Evanston Public Library presents results of 2021 “listening sessions” about the library’s future


Daily file photo by Madison Smith

Evanston Public Library. The library held a series of listening sessions in late 2021 where residents described what they’d like to see for its future.

Christina van Waasbergen, Reporter

Evanston Public Library presented community suggestions for potential changes to the library Thursday in a Community Shareback event.

In a series of “listening sessions” that ran from September to December 2021, Evanston residents provided feedback on their hopes for the library’s future. Nearly 200 residents participated in the sessions, which were hosted in collaboration with the consulting firm Strong & Starlike, according to the library’s website. Through these sessions, the library sought to improve its equity, diversity and inclusion, to build relationships with the community and to reimagine its future.

Strong & Starlike CEO Tisidra Jones presented the ideas discussed during the sessions at the Shareback event.

“(We asked questions about) what people care about within their community, what are they concerned about, but also thinking about what are some things that the library could do, what are some things that they could do and other community organizations, institutions and assets,” Jones said. 

Jones said participants discussed how the library could make materials accessible to people who lack transportation and how it could help with language and technology accessibility. 

To increase accessibility, participants proposed creating a bookmobile to bring materials to people with limited access to transportation. They also suggested the library could rent out laptops and have Wi-Fi hotspot vending machines. 

Additionally, Jones said participants wanted the library to engage in increased outreach and provide information for people who need support for things like mental health issues, substance use disorders or lack of food access.

In terms of community engagement, Jones said participants indicated they wanted the library to create a space where the community can gather, and they wanted more community conversations about the library. She said participants also expressed a desire for the library to “(go) where people are” and for it to exist “out of its walls” by providing library services at places like parks.
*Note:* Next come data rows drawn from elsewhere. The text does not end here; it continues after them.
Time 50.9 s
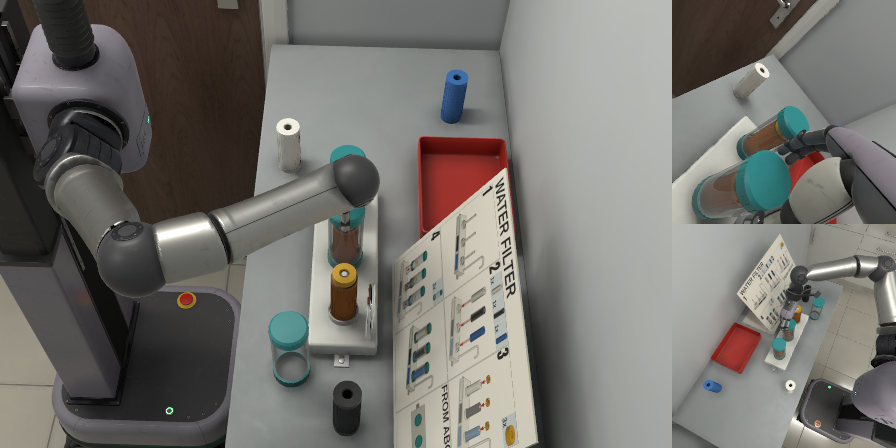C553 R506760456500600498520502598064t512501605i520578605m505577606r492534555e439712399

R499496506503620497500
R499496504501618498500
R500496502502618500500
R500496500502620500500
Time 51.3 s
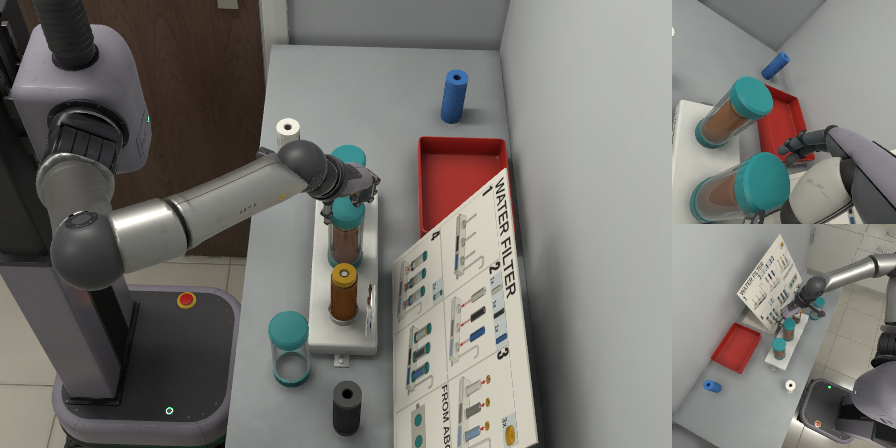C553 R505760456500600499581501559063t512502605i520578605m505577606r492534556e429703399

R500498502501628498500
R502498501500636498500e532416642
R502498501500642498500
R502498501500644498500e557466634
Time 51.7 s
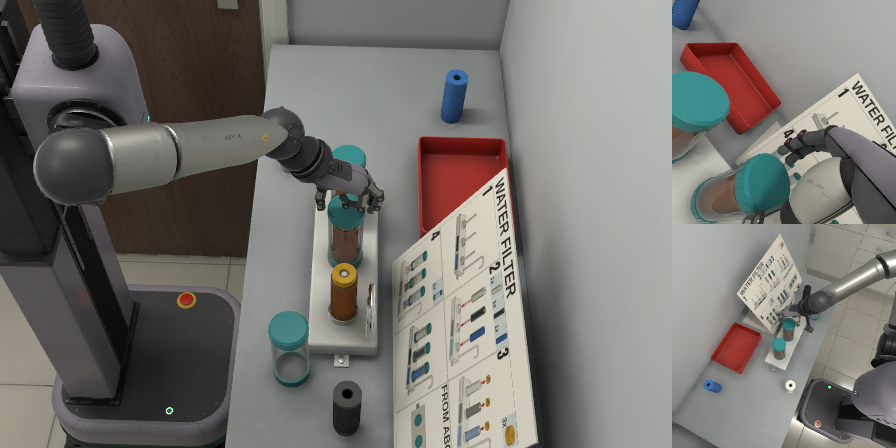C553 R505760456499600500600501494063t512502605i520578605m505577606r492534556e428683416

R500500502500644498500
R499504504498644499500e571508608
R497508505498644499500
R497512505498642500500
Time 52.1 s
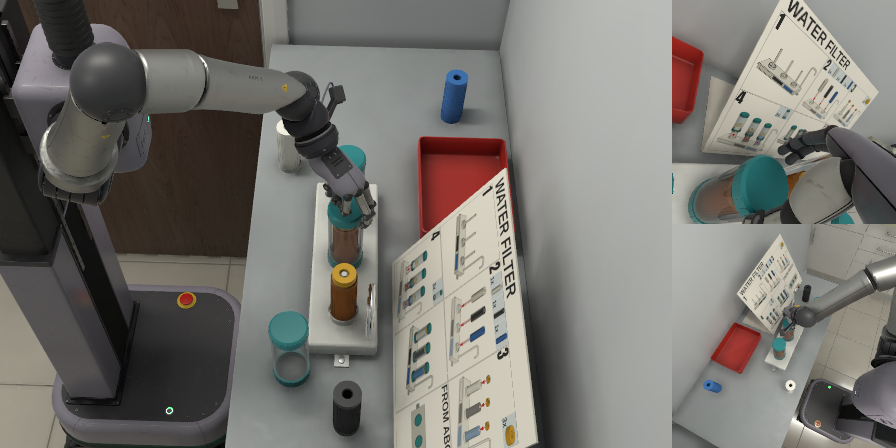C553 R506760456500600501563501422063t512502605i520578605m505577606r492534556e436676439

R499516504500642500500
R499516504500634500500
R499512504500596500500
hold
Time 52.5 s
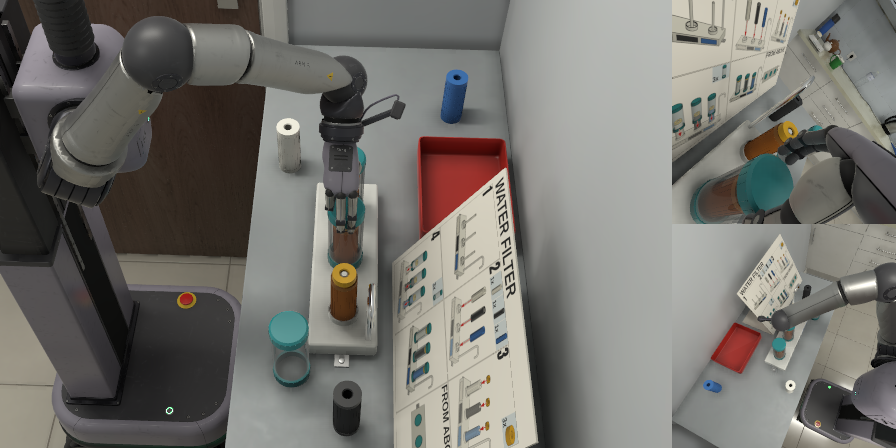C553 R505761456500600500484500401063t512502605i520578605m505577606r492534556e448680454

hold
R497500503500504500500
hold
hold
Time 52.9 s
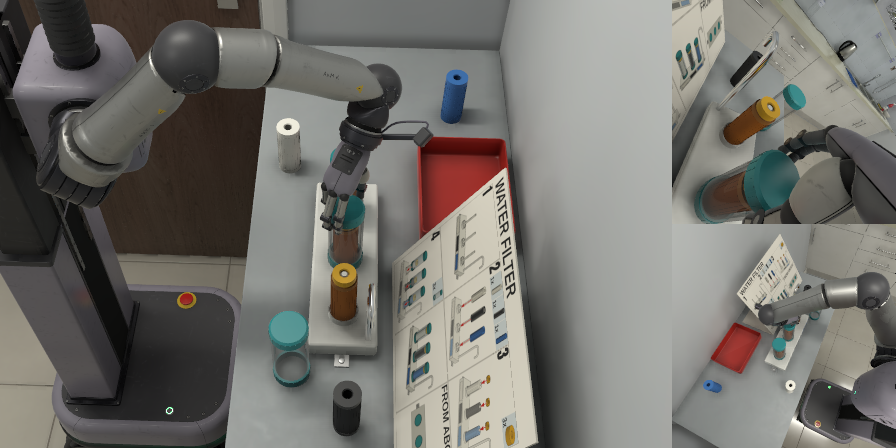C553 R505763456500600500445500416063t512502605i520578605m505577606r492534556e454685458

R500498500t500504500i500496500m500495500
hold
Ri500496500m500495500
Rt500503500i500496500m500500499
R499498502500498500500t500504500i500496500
Nevertheless, the library has made progress, Jones noted.

“A number of people did comment that they had seen the library in the community more over the past year and appreciated that,” she said.

Karen Danczak Lyons, EPL’s executive director, presented on actions the library has taken to address some of these recommendations, including some taken prior to the sessions. These included helping with reparations applications, aiding in the job search process, providing technology and support to seniors, hiring more diverse staff, building new library branches and getting rid of library fines.
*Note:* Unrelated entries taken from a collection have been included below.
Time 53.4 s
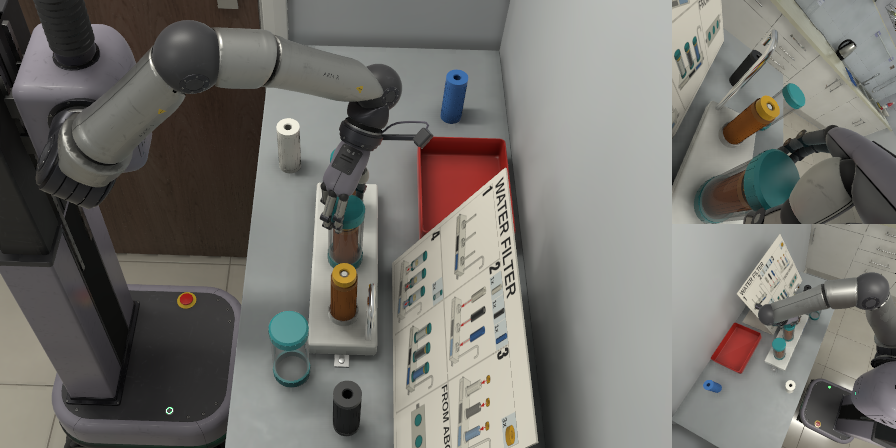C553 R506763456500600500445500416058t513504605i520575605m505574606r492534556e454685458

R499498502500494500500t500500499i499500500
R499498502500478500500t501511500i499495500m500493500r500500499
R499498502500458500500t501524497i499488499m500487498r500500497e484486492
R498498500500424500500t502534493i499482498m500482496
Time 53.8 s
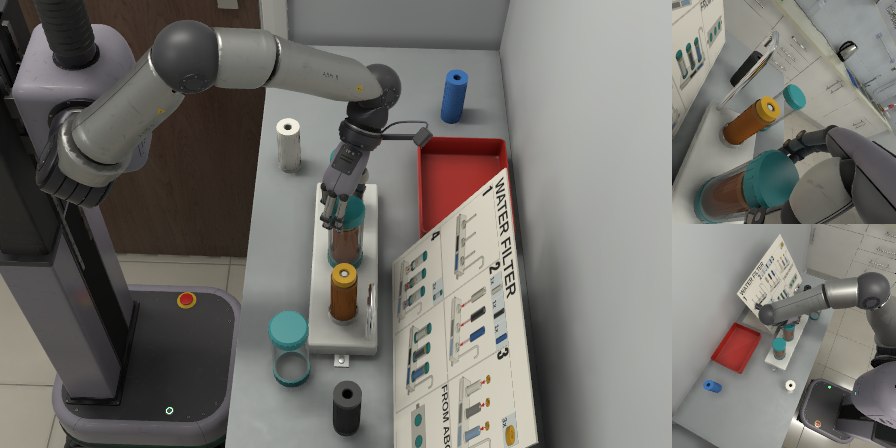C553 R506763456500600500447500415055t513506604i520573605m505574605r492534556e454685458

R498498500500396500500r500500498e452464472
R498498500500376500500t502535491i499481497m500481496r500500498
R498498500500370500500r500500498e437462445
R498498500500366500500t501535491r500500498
Ron Dwyer-Voss, a consultant and trainer with Pacific Community Solutions, talked about asset-based community development. He said the library can partner with individuals, associations and institutions in Evanston in a way that would “allow there to be more than the sum of the parts.”

“There’s only so many staff that can be employed by a library at any given time,” Dwyer-Voss said. “But there are lots and lots of residents who can offer things to the library.”

Danczak Lyons said the goal of the community feedback process is to form deep relationships grounded in trust and respect. 

“I hope you’ll see, and we will demonstrate again and again this evening, that we care about everyone,” Danczak Lyons said. “We’re listening to everyone. We’re going to hold ourselves accountable. We’re going to keep having these conversations because this is how we create the future we want together.”